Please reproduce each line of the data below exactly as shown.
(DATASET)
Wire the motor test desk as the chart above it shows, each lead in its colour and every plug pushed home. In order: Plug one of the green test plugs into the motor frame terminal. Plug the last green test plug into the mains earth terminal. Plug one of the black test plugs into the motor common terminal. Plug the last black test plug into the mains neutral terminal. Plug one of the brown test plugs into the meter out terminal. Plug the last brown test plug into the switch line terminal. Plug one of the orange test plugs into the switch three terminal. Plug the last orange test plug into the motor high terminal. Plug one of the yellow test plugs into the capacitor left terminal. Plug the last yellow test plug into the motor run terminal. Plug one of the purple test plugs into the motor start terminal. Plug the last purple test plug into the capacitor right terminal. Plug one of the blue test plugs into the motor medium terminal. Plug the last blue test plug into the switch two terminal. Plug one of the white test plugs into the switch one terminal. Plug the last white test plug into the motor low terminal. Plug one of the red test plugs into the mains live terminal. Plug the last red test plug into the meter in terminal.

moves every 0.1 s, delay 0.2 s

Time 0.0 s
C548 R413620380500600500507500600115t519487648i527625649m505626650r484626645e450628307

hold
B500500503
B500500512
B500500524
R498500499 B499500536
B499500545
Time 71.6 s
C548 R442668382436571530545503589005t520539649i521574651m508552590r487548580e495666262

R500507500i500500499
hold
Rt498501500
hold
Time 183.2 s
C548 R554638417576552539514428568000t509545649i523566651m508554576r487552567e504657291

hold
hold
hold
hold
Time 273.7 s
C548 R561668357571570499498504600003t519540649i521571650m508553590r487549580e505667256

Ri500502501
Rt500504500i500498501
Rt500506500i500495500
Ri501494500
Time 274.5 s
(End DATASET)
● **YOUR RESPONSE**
Wire the motor test desk as the chart above it shows, each lead in its colour and every plug pushed home. In order: Plug one of the green test plugs into the motor frame terminal. Plug the last green test plug into the mains earth terminal. Plug one of the black test plugs into the motor common terminal. Plug the last black test plug into the mains neutral terminal. Plug one of the brown test plugs into the meter out terminal. Plug the last brown test plug into the switch line terminal. Plug one of the orange test plugs into the switch three terminal. Plug the last orange test plug into the motor high terminal. Plug one of the yellow test plugs into the capacitor left terminal. Plug the last yellow test plug into the motor run terminal. Plug one of the purple test plugs into the motor start terminal. Plug the last purple test plug into the capacitor right terminal. Plug one of the blue test plugs into the motor medium terminal. Plug the last blue test plug into the switch two terminal. Plug one of the white test plugs into the switch one terminal. Plug the last white test plug into the motor low terminal. Plug one of the red test plugs into the mains live terminal. Plug the last red test plug into the meter in terminal.

moves every 0.1 s, delay 0.2 s

Time 0.0 s
C548 R413620380500600500507500600115t519487648i527625649m505626650r484626645e450628307

hold
B500500503
B500500512
B500500524
R498500499 B499500536
B499500545
Time 71.6 s
C548 R442668382436571530545503589005t520539649i521574651m508552590r487548580e495666262

R500507500i500500499
hold
Rt498501500
hold
Time 183.2 s
C548 R554638417576552539514428568000t509545649i523566651m508554576r487552567e504657291

hold
hold
hold
hold
Time 273.7 s
C548 R561668357571570499498504600003t519540649i521571650m508553590r487549580e505667256

Ri500502501
Rt500504500i500498501
Rt500506500i500495500
Ri501494500
Time 274.5 s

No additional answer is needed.